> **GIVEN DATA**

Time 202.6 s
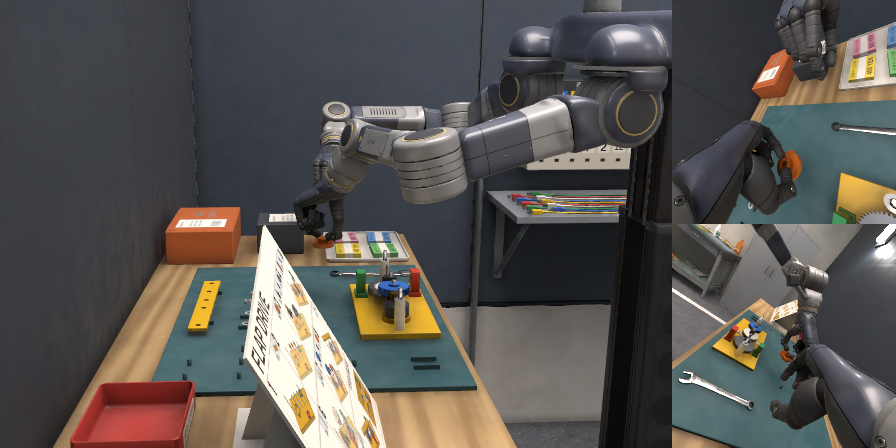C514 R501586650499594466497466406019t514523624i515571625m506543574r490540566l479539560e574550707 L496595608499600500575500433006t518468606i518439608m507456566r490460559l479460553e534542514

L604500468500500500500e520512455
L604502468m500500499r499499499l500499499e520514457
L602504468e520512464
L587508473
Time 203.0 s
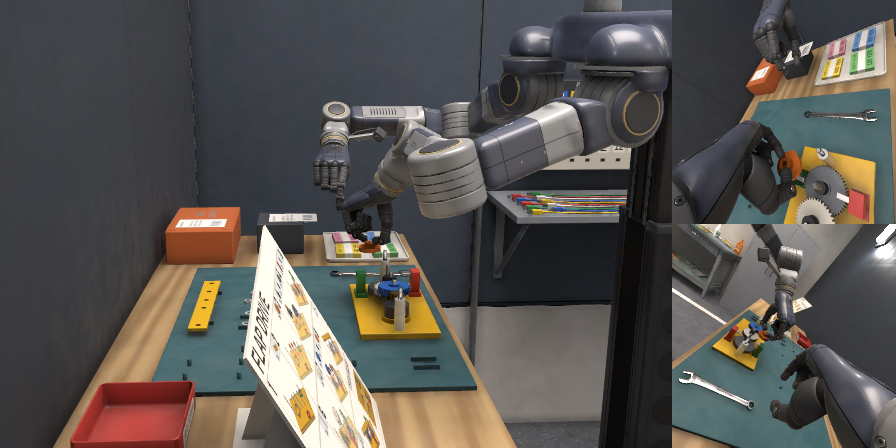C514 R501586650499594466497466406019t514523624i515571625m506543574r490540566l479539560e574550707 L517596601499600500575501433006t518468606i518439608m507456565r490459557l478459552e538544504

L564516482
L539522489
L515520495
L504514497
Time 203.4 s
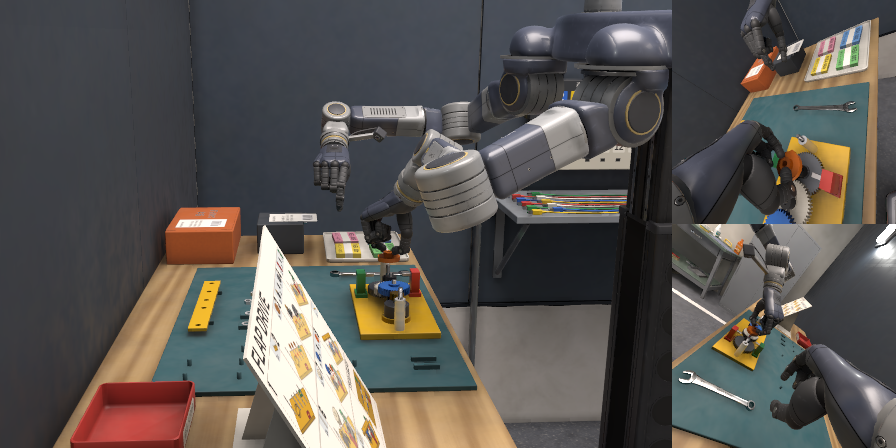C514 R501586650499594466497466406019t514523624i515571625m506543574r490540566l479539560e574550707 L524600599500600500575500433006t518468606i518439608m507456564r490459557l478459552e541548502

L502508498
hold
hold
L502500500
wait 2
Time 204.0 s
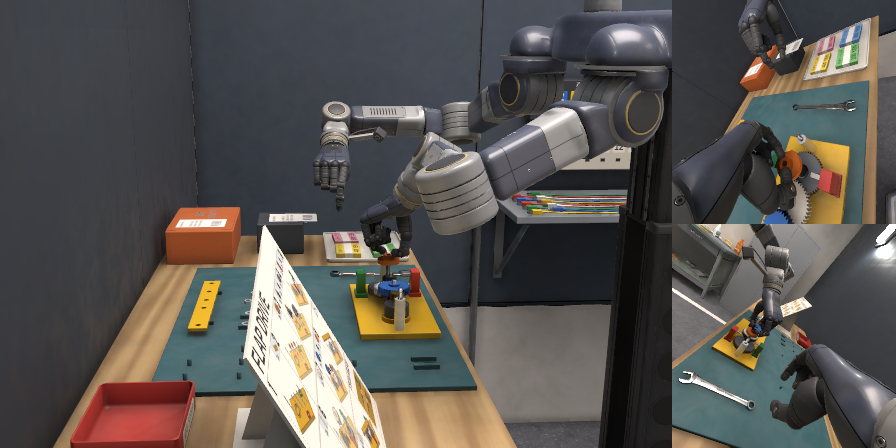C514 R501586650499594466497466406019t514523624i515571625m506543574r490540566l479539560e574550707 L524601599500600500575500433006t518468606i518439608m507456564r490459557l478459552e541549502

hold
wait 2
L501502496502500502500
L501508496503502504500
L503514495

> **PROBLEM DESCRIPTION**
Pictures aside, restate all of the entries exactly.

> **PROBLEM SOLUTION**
Time 202.6 s
C514 R501586650499594466497466406019t514523624i515571625m506543574r490540566l479539560e574550707 L496595608499600500575500433006t518468606i518439608m507456566r490460559l479460553e534542514

L604500468500500500500e520512455
L604502468m500500499r499499499l500499499e520514457
L602504468e520512464
L587508473
Time 203.0 s
C514 R501586650499594466497466406019t514523624i515571625m506543574r490540566l479539560e574550707 L517596601499600500575501433006t518468606i518439608m507456565r490459557l478459552e538544504

L564516482
L539522489
L515520495
L504514497
Time 203.4 s
C514 R501586650499594466497466406019t514523624i515571625m506543574r490540566l479539560e574550707 L524600599500600500575500433006t518468606i518439608m507456564r490459557l478459552e541548502

L502508498
hold
hold
L502500500
wait 2
Time 204.0 s
C514 R501586650499594466497466406019t514523624i515571625m506543574r490540566l479539560e574550707 L524601599500600500575500433006t518468606i518439608m507456564r490459557l478459552e541549502

hold
wait 2
L501502496502500502500
L501508496503502504500
L503514495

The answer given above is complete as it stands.